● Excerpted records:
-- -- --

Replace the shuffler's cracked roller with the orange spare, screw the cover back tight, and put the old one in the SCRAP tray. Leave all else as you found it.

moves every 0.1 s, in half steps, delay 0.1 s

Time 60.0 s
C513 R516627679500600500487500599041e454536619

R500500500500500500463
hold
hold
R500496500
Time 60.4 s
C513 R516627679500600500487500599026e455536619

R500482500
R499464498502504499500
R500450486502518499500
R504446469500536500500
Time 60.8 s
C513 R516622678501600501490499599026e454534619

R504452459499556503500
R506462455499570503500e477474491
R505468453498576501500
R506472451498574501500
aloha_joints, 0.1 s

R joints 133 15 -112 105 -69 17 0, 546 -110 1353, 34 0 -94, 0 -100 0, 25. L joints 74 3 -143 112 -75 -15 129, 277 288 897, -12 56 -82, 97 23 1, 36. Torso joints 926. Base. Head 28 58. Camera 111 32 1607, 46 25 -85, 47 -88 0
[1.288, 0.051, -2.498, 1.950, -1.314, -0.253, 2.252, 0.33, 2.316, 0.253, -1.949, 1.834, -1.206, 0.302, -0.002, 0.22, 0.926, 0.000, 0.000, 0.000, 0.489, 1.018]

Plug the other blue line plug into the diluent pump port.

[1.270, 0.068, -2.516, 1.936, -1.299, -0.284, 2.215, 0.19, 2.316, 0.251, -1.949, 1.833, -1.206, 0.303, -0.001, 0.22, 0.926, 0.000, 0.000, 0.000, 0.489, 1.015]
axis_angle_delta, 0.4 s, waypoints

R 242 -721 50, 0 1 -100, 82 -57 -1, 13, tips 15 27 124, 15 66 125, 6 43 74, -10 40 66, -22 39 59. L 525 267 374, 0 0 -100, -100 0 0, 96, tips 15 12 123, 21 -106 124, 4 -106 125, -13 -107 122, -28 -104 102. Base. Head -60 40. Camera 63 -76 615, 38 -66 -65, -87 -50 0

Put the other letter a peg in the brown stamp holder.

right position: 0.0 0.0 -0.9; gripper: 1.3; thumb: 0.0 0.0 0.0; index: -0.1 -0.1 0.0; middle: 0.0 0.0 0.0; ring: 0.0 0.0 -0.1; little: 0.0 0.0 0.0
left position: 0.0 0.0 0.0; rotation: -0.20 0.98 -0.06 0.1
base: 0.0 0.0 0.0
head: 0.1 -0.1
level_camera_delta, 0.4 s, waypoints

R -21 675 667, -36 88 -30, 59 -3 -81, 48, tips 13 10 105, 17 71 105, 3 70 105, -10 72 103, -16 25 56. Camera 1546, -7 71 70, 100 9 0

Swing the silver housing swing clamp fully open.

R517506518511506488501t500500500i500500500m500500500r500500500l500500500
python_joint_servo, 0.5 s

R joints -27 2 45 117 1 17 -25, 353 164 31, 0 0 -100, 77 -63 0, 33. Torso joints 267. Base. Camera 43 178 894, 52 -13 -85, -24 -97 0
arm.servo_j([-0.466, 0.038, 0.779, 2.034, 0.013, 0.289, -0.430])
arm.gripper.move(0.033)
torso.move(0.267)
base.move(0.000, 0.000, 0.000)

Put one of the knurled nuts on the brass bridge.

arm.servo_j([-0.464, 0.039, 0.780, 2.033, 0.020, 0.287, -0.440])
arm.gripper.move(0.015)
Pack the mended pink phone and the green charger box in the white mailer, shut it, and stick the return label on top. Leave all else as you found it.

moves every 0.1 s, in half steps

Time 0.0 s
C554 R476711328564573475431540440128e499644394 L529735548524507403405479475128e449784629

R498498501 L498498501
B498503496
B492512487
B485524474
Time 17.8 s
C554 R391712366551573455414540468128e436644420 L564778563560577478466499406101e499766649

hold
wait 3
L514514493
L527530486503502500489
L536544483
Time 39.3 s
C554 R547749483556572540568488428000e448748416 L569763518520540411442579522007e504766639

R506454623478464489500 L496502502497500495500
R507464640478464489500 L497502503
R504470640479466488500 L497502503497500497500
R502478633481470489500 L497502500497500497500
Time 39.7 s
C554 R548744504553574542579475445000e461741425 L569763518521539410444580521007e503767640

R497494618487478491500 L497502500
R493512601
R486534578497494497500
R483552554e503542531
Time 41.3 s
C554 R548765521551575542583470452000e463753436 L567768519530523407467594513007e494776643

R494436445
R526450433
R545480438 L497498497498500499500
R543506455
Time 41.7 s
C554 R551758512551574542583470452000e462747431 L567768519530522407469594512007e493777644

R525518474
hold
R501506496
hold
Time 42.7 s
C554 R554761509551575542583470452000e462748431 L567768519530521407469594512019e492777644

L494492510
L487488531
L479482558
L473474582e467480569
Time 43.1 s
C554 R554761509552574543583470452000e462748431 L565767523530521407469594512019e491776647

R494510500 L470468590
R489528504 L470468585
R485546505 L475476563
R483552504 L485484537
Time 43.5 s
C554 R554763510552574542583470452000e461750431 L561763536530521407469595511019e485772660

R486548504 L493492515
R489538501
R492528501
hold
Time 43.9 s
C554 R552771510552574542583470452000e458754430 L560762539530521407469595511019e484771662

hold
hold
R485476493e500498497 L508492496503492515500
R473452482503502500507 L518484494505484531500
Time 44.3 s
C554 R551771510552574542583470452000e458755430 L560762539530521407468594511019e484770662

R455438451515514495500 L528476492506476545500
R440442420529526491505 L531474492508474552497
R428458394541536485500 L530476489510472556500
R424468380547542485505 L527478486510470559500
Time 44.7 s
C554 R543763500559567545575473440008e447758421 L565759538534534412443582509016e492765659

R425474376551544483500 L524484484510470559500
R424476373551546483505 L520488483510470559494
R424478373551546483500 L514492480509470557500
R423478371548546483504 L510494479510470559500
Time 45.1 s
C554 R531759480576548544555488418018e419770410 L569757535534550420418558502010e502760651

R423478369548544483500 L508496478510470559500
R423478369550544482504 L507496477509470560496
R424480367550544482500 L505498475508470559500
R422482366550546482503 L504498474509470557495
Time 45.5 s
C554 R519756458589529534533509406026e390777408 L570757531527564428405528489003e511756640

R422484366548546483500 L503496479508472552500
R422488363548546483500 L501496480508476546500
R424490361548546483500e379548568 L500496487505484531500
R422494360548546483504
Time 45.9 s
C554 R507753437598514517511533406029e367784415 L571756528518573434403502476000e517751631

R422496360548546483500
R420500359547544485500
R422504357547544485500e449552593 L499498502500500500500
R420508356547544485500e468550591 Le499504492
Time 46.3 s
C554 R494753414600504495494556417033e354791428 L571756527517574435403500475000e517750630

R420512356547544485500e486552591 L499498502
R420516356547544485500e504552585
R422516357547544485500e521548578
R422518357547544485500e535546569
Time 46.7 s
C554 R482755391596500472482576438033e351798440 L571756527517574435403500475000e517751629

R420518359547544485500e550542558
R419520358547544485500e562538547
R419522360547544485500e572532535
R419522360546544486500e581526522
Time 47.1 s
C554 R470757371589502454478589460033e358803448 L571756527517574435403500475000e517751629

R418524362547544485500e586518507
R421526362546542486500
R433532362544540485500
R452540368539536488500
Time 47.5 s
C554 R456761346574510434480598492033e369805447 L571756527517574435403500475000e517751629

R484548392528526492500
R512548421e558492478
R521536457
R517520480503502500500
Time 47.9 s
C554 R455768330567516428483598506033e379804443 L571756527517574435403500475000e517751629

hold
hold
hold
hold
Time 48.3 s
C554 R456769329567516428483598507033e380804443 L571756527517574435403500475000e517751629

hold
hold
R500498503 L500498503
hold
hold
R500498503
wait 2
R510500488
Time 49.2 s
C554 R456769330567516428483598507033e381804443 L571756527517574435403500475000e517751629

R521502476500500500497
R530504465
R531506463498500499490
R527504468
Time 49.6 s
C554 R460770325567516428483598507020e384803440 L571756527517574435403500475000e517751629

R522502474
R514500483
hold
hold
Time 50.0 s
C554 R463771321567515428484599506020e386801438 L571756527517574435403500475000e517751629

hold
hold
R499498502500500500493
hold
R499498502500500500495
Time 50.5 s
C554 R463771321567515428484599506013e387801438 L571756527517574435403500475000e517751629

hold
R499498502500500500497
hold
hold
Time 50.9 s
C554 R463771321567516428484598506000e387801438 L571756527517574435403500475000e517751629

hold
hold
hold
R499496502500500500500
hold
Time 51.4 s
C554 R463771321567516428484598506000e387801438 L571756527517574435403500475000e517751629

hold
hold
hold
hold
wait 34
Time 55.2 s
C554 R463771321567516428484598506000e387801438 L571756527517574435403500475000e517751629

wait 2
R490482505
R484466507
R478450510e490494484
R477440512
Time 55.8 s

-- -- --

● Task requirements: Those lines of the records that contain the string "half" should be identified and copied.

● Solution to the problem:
moves every 0.1 s, in half steps, delay 0.1 s
moves every 0.1 s, in half steps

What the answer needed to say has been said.